Most women would aim to test within the last 5 weeks before they are due to give birth (between 35-37 weeks’ of pregnancy). The test can also be done later, but the chance increases that the baby will arrive before the test result does.

If you have a history of going into labour early or are expecting twins (or more), you may want to take this into account when arranging your group B Strep test.

What happens if I test GBS Positive?


Firstly, please don’t worry! Your results will be discussed with you, and you will have opportunity to ask questions.
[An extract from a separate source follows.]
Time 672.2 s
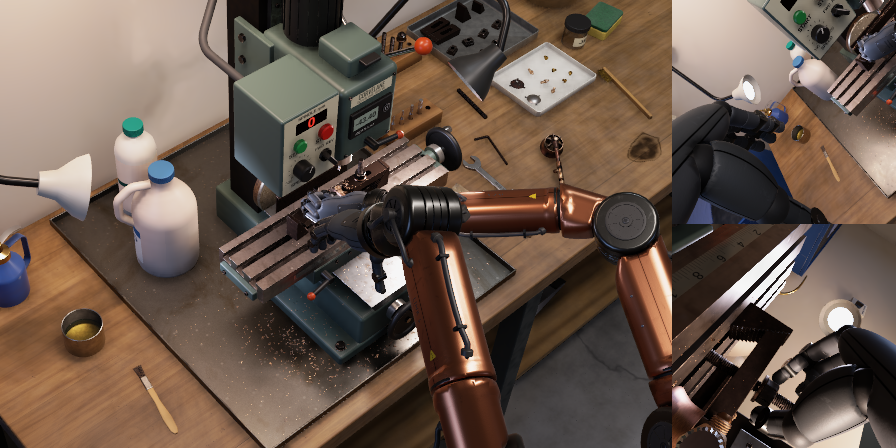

Carrying GBS does not pose a health risk or cause symptoms in the person carrying the bacteria. If you are known to carry group B Strep in your current pregnancy then you will be offered antibiotics from onset of labour which will minimize the risk of your newborn baby developing a group B Strep infection.

For more information -

Group B Strep ECM Test / £95

Private Blood Tests in Pregnancy

Priced Individually

Screening blood tests will be offered to you in pregnancy by the NHS and are usually arranged before 12 weeks. Some women prefer to have these tests privately so that they can be performed earlier in the pregnancy and receive the results faster. Testing for the following can be arranged via The Doctors Laboratory in London.

  • Full Blood Count

  • Blood Group and Rhesus

  • Antibodies

  • HIV Status

  • Hepatitis B Status

  • Syphilis

  • Sickle Cell, Thalassemia and other Haemoglobin disorders

  • Rubella status

  • Varicella Zoster (Chicken Pox Immunity Status)


In the event that any of the tests show an abnormality, a referral to your GP or local NHS maternity team will be offered to discuss further testing or treatment if necessary.